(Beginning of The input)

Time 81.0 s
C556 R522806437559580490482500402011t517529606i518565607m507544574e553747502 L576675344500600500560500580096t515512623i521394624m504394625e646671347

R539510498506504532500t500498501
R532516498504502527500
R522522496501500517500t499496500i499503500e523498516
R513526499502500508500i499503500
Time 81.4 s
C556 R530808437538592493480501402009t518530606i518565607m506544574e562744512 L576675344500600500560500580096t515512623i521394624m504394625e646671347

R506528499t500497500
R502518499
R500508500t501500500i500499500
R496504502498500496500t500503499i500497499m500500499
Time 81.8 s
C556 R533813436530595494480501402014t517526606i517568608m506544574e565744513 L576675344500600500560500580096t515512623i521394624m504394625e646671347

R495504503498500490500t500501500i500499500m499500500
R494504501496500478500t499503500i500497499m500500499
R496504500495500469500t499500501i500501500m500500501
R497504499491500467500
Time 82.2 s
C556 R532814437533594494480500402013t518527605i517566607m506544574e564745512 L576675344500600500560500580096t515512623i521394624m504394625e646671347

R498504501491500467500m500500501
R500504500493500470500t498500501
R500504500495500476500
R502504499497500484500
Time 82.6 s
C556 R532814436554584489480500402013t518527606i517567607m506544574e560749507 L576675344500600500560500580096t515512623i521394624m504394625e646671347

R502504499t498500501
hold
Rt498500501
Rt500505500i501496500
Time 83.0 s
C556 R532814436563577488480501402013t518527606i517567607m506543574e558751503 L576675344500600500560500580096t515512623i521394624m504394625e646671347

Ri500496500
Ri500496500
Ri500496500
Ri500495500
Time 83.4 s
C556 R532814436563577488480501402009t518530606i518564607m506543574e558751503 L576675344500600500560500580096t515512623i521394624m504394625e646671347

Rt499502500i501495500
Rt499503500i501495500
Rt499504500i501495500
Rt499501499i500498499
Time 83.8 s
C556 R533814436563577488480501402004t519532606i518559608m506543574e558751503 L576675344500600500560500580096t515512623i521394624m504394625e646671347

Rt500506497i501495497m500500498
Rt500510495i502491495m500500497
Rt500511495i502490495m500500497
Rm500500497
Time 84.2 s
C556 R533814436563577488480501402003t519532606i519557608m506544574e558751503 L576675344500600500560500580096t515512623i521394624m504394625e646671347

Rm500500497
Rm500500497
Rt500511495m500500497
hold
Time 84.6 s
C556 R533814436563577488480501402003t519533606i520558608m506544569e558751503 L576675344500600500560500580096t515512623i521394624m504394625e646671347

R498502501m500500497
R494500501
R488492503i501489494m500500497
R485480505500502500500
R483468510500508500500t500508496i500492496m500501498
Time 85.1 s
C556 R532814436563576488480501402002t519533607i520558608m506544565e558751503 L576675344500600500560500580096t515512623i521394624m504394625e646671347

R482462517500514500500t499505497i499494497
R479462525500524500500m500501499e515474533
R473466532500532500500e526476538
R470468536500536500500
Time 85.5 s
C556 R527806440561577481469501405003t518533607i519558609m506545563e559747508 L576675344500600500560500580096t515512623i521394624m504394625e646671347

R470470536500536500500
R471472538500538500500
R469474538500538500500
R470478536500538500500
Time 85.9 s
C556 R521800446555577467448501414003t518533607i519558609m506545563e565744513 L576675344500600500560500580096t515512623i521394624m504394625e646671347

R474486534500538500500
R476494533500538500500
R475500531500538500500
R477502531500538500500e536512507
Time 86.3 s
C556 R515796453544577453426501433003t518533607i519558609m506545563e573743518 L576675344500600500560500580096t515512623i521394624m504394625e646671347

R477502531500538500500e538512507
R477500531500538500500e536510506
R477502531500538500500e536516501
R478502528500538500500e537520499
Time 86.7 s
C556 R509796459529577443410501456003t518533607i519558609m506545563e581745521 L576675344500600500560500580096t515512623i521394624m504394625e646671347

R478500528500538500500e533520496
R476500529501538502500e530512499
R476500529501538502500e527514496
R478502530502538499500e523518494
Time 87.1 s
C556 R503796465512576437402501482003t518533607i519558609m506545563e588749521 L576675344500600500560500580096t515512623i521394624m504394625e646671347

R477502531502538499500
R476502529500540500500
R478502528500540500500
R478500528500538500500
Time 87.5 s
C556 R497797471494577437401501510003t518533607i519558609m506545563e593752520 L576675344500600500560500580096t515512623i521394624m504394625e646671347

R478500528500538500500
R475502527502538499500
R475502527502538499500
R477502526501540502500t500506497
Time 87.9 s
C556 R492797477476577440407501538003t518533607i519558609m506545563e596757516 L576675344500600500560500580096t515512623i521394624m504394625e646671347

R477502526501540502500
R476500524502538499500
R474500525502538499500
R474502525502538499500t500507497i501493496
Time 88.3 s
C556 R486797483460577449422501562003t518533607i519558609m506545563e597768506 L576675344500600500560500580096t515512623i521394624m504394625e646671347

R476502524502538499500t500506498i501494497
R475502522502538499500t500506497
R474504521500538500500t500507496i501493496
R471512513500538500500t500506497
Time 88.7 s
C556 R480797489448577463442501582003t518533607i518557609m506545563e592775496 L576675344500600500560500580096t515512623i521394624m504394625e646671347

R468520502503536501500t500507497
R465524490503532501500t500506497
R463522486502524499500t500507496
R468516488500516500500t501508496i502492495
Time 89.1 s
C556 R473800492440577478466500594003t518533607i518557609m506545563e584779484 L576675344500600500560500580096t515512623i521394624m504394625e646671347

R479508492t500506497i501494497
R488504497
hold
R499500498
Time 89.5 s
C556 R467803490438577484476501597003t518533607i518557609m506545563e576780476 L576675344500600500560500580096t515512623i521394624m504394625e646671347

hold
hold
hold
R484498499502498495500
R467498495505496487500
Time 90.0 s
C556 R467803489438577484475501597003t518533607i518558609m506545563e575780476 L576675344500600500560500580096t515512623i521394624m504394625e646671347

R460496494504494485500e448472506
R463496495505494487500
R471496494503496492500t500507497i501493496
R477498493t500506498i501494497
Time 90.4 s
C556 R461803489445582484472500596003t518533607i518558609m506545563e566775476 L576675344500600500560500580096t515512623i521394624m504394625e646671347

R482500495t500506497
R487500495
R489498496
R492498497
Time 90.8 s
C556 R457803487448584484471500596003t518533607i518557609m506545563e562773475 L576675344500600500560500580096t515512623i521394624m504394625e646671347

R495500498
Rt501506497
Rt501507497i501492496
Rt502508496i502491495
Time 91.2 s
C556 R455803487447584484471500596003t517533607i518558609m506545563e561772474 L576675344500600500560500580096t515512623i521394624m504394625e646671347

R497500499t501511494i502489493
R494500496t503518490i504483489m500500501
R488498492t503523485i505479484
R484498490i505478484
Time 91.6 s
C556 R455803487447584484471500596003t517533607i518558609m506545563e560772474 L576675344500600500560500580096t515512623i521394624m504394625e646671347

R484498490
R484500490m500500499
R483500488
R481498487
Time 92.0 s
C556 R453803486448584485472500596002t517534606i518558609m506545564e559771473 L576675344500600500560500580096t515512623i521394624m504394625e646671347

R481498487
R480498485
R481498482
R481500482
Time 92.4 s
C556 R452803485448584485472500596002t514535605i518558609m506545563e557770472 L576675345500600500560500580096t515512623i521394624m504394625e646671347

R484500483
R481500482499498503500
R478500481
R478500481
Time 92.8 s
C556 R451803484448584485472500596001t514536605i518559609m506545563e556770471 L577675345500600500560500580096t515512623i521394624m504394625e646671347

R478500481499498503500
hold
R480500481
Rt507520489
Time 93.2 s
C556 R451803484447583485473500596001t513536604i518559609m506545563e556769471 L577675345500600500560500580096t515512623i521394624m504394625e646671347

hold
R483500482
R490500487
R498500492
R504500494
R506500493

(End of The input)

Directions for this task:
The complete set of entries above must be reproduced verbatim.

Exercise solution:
Time 81.0 s
C556 R522806437559580490482500402011t517529606i518565607m507544574e553747502 L576675344500600500560500580096t515512623i521394624m504394625e646671347

R539510498506504532500t500498501
R532516498504502527500
R522522496501500517500t499496500i499503500e523498516
R513526499502500508500i499503500
Time 81.4 s
C556 R530808437538592493480501402009t518530606i518565607m506544574e562744512 L576675344500600500560500580096t515512623i521394624m504394625e646671347

R506528499t500497500
R502518499
R500508500t501500500i500499500
R496504502498500496500t500503499i500497499m500500499
Time 81.8 s
C556 R533813436530595494480501402014t517526606i517568608m506544574e565744513 L576675344500600500560500580096t515512623i521394624m504394625e646671347

R495504503498500490500t500501500i500499500m499500500
R494504501496500478500t499503500i500497499m500500499
R496504500495500469500t499500501i500501500m500500501
R497504499491500467500
Time 82.2 s
C556 R532814437533594494480500402013t518527605i517566607m506544574e564745512 L576675344500600500560500580096t515512623i521394624m504394625e646671347

R498504501491500467500m500500501
R500504500493500470500t498500501
R500504500495500476500
R502504499497500484500
Time 82.6 s
C556 R532814436554584489480500402013t518527606i517567607m506544574e560749507 L576675344500600500560500580096t515512623i521394624m504394625e646671347

R502504499t498500501
hold
Rt498500501
Rt500505500i501496500
Time 83.0 s
C556 R532814436563577488480501402013t518527606i517567607m506543574e558751503 L576675344500600500560500580096t515512623i521394624m504394625e646671347

Ri500496500
Ri500496500
Ri500496500
Ri500495500
Time 83.4 s
C556 R532814436563577488480501402009t518530606i518564607m506543574e558751503 L576675344500600500560500580096t515512623i521394624m504394625e646671347

Rt499502500i501495500
Rt499503500i501495500
Rt499504500i501495500
Rt499501499i500498499
Time 83.8 s
C556 R533814436563577488480501402004t519532606i518559608m506543574e558751503 L576675344500600500560500580096t515512623i521394624m504394625e646671347

Rt500506497i501495497m500500498
Rt500510495i502491495m500500497
Rt500511495i502490495m500500497
Rm500500497
Time 84.2 s
C556 R533814436563577488480501402003t519532606i519557608m506544574e558751503 L576675344500600500560500580096t515512623i521394624m504394625e646671347

Rm500500497
Rm500500497
Rt500511495m500500497
hold
Time 84.6 s
C556 R533814436563577488480501402003t519533606i520558608m506544569e558751503 L576675344500600500560500580096t515512623i521394624m504394625e646671347

R498502501m500500497
R494500501
R488492503i501489494m500500497
R485480505500502500500
R483468510500508500500t500508496i500492496m500501498
Time 85.1 s
C556 R532814436563576488480501402002t519533607i520558608m506544565e558751503 L576675344500600500560500580096t515512623i521394624m504394625e646671347

R482462517500514500500t499505497i499494497
R479462525500524500500m500501499e515474533
R473466532500532500500e526476538
R470468536500536500500
Time 85.5 s
C556 R527806440561577481469501405003t518533607i519558609m506545563e559747508 L576675344500600500560500580096t515512623i521394624m504394625e646671347

R470470536500536500500
R471472538500538500500
R469474538500538500500
R470478536500538500500
Time 85.9 s
C556 R521800446555577467448501414003t518533607i519558609m506545563e565744513 L576675344500600500560500580096t515512623i521394624m504394625e646671347

R474486534500538500500
R476494533500538500500
R475500531500538500500
R477502531500538500500e536512507
Time 86.3 s
C556 R515796453544577453426501433003t518533607i519558609m506545563e573743518 L576675344500600500560500580096t515512623i521394624m504394625e646671347

R477502531500538500500e538512507
R477500531500538500500e536510506
R477502531500538500500e536516501
R478502528500538500500e537520499
Time 86.7 s
C556 R509796459529577443410501456003t518533607i519558609m506545563e581745521 L576675344500600500560500580096t515512623i521394624m504394625e646671347

R478500528500538500500e533520496
R476500529501538502500e530512499
R476500529501538502500e527514496
R478502530502538499500e523518494
Time 87.1 s
C556 R503796465512576437402501482003t518533607i519558609m506545563e588749521 L576675344500600500560500580096t515512623i521394624m504394625e646671347

R477502531502538499500
R476502529500540500500
R478502528500540500500
R478500528500538500500
Time 87.5 s
C556 R497797471494577437401501510003t518533607i519558609m506545563e593752520 L576675344500600500560500580096t515512623i521394624m504394625e646671347

R478500528500538500500
R475502527502538499500
R475502527502538499500
R477502526501540502500t500506497
Time 87.9 s
C556 R492797477476577440407501538003t518533607i519558609m506545563e596757516 L576675344500600500560500580096t515512623i521394624m504394625e646671347

R477502526501540502500
R476500524502538499500
R474500525502538499500
R474502525502538499500t500507497i501493496
Time 88.3 s
C556 R486797483460577449422501562003t518533607i519558609m506545563e597768506 L576675344500600500560500580096t515512623i521394624m504394625e646671347

R476502524502538499500t500506498i501494497
R475502522502538499500t500506497
R474504521500538500500t500507496i501493496
R471512513500538500500t500506497
Time 88.7 s
C556 R480797489448577463442501582003t518533607i518557609m506545563e592775496 L576675344500600500560500580096t515512623i521394624m504394625e646671347

R468520502503536501500t500507497
R465524490503532501500t500506497
R463522486502524499500t500507496
R468516488500516500500t501508496i502492495
Time 89.1 s
C556 R473800492440577478466500594003t518533607i518557609m506545563e584779484 L576675344500600500560500580096t515512623i521394624m504394625e646671347

R479508492t500506497i501494497
R488504497
hold
R499500498
Time 89.5 s
C556 R467803490438577484476501597003t518533607i518557609m506545563e576780476 L576675344500600500560500580096t515512623i521394624m504394625e646671347

hold
hold
hold
R484498499502498495500
R467498495505496487500
Time 90.0 s
C556 R467803489438577484475501597003t518533607i518558609m506545563e575780476 L576675344500600500560500580096t515512623i521394624m504394625e646671347

R460496494504494485500e448472506
R463496495505494487500
R471496494503496492500t500507497i501493496
R477498493t500506498i501494497
Time 90.4 s
C556 R461803489445582484472500596003t518533607i518558609m506545563e566775476 L576675344500600500560500580096t515512623i521394624m504394625e646671347

R482500495t500506497
R487500495
R489498496
R492498497
Time 90.8 s
C556 R457803487448584484471500596003t518533607i518557609m506545563e562773475 L576675344500600500560500580096t515512623i521394624m504394625e646671347

R495500498
Rt501506497
Rt501507497i501492496
Rt502508496i502491495
Time 91.2 s
C556 R455803487447584484471500596003t517533607i518558609m506545563e561772474 L576675344500600500560500580096t515512623i521394624m504394625e646671347

R497500499t501511494i502489493
R494500496t503518490i504483489m500500501
R488498492t503523485i505479484
R484498490i505478484
Time 91.6 s
C556 R455803487447584484471500596003t517533607i518558609m506545563e560772474 L576675344500600500560500580096t515512623i521394624m504394625e646671347

R484498490
R484500490m500500499
R483500488
R481498487
Time 92.0 s
C556 R453803486448584485472500596002t517534606i518558609m506545564e559771473 L576675344500600500560500580096t515512623i521394624m504394625e646671347

R481498487
R480498485
R481498482
R481500482
Time 92.4 s
C556 R452803485448584485472500596002t514535605i518558609m506545563e557770472 L576675345500600500560500580096t515512623i521394624m504394625e646671347

R484500483
R481500482499498503500
R478500481
R478500481
Time 92.8 s
C556 R451803484448584485472500596001t514536605i518559609m506545563e556770471 L577675345500600500560500580096t515512623i521394624m504394625e646671347

R478500481499498503500
hold
R480500481
Rt507520489
Time 93.2 s
C556 R451803484447583485473500596001t513536604i518559609m506545563e556769471 L577675345500600500560500580096t515512623i521394624m504394625e646671347

hold
R483500482
R490500487
R498500492
R504500494
R506500493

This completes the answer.